The bill, based on the recommendations of the panel, has put in strong conditions for cross-border transfer of personal data. Only the Central government can prescribe the permissibility of transfers where it finds that the relevant personal data shall be subject to an adequate level of protection. The mandatory localisation of personal data has drawn mixed reactions with privacy advocates cheering the move but industry, especially in the field of information technology, terming it as a trade barrier.
“Mandating localisation of all personal data as proposed in the bill is likely to become a trade barrier in the key markets. Startups from India that are going global may not be able to leverage global cloud platforms and will face similar barriers as they expand in new markets,” IT industry body Nasscom said.
The Srikrishna panel
differed with telecom regulator Trai in defining data ownership. The Justice said the whole idea of ownership of the data was a concept that had something to do with property. “We have not treated data as a matter of property, it is a matter of my trust in somebody… we did not use the word data subject although it is being used by GDPR and other countries also. We have called data fiduciary and data principal,” he said. Recently Trai had said that customers own their data and that all digital entities and intermediaries were mere custodians of data.
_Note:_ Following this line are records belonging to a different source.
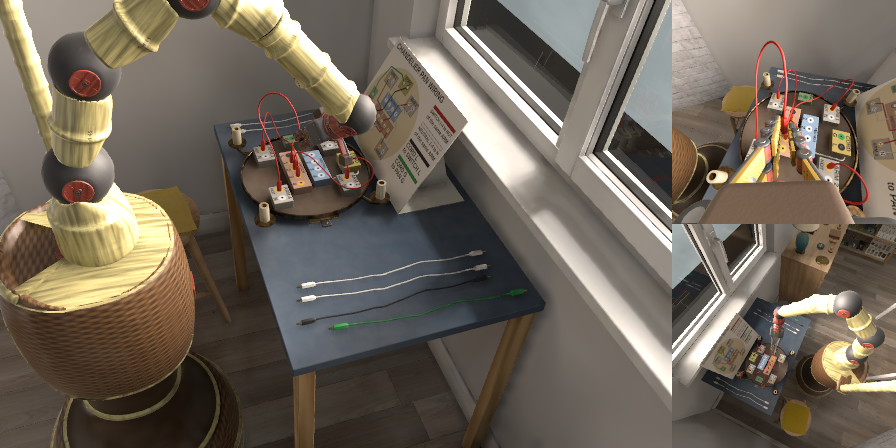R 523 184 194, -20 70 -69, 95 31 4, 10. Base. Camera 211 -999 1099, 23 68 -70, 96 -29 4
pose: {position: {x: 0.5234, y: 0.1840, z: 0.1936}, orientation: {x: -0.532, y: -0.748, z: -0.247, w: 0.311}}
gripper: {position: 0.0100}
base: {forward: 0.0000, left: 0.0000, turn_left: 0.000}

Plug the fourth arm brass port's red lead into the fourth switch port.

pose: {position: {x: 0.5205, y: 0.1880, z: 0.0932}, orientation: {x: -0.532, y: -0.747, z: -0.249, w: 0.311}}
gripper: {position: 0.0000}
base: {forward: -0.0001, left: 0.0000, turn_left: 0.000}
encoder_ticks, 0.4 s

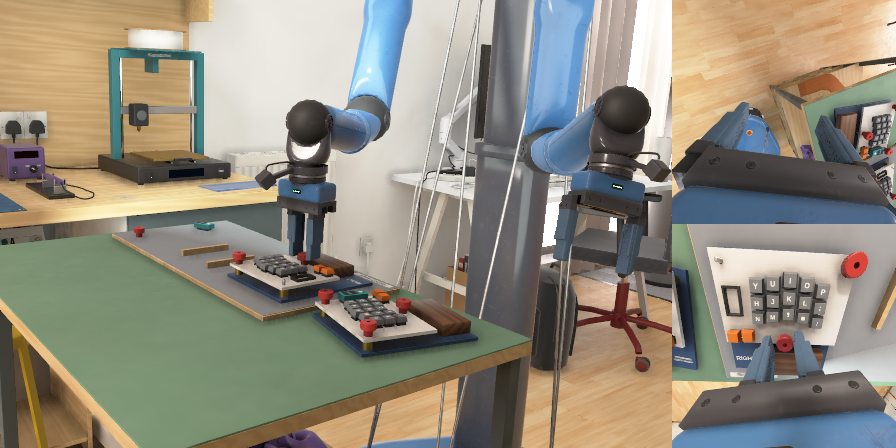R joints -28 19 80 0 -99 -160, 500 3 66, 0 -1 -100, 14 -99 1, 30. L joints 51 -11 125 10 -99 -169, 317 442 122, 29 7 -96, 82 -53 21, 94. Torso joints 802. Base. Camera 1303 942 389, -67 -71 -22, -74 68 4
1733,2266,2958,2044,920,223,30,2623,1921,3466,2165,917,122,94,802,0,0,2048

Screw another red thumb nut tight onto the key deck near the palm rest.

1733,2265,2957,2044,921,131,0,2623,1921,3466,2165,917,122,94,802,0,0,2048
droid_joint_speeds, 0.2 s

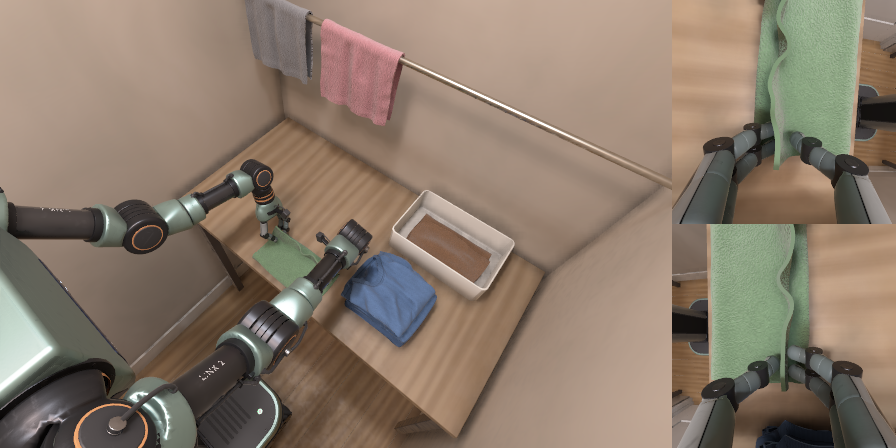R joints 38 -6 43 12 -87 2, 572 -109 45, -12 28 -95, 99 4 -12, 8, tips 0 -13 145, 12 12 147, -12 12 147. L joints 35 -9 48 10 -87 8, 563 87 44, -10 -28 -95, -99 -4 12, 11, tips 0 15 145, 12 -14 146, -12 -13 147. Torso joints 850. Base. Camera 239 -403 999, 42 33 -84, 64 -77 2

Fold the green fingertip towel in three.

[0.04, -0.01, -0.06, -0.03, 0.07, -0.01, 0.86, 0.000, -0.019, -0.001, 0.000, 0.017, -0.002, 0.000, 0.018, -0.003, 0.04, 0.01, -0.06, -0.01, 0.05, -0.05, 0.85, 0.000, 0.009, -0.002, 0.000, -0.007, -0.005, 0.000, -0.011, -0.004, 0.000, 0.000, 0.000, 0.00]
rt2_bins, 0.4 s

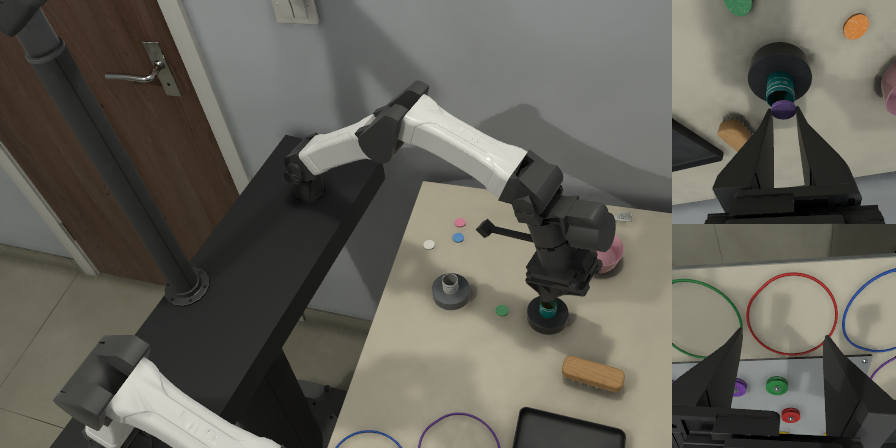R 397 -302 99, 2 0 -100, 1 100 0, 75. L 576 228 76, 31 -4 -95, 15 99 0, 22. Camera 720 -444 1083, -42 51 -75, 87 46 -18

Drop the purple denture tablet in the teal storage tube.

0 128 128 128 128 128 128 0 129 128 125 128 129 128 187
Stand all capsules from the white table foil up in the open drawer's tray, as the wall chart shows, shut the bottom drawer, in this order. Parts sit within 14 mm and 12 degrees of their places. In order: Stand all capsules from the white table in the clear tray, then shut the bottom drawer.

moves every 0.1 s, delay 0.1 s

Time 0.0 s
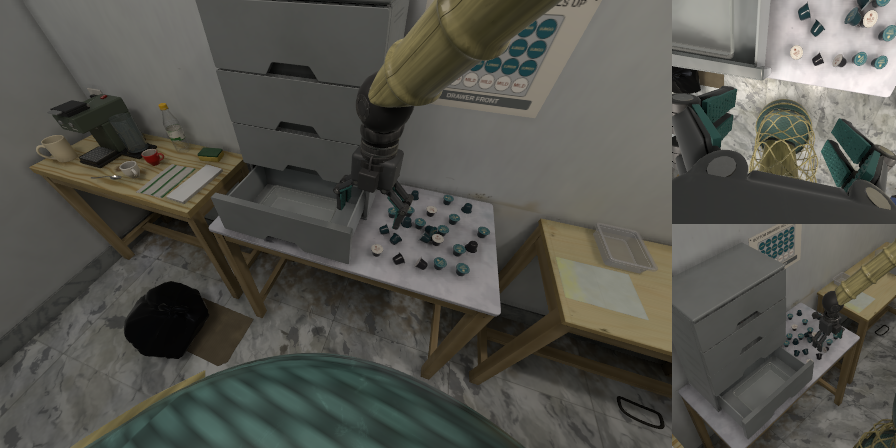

Data fiduciary can be any person, state, company, any juristic entity or any individual who alone or in conjunction with others determines the purpose and means of processing of personal data. Data principal has been defined as a natural person to whom the personal data relates. The bill will now go through inter-ministerial consultations before being taken up by the Union Cabinet. It would require Parliament’s nod to become a law. Justice Srikrishna said privacy had become a burning issue and therefore every effort had to be made to protect data at any cost.
“It is a monumental law and we would like to have widest parliamentary consultation... We want Indian data protection
law to become a model globally, blending security, privacy, safety and innovation,” Prasad said.
The bill proposes that a data protection
authority should be set up. The authority, which will be equivalent to a civil court, will consist of a chairperson and six whole-time members. Also, an appellate tribunal has to be established.
Reacting to the Srikrishna report, Vidur Gupta, partner, government and public sector, EY India, said the data protection
report would be a key step towards building the important base of ‘trusted’ digital India.
“The proposed introduction of a Digital Protection Authority (DPA) as an independent regulatory body with wider powers would be quite beneficial in the enforcement of the data protection
law. Further, the recommendation of bringing public entities under the gambit of law would not only strengthen the confidence of citizens but also define specific safety measures for their personal data while using eGovernance services,” Gupta added.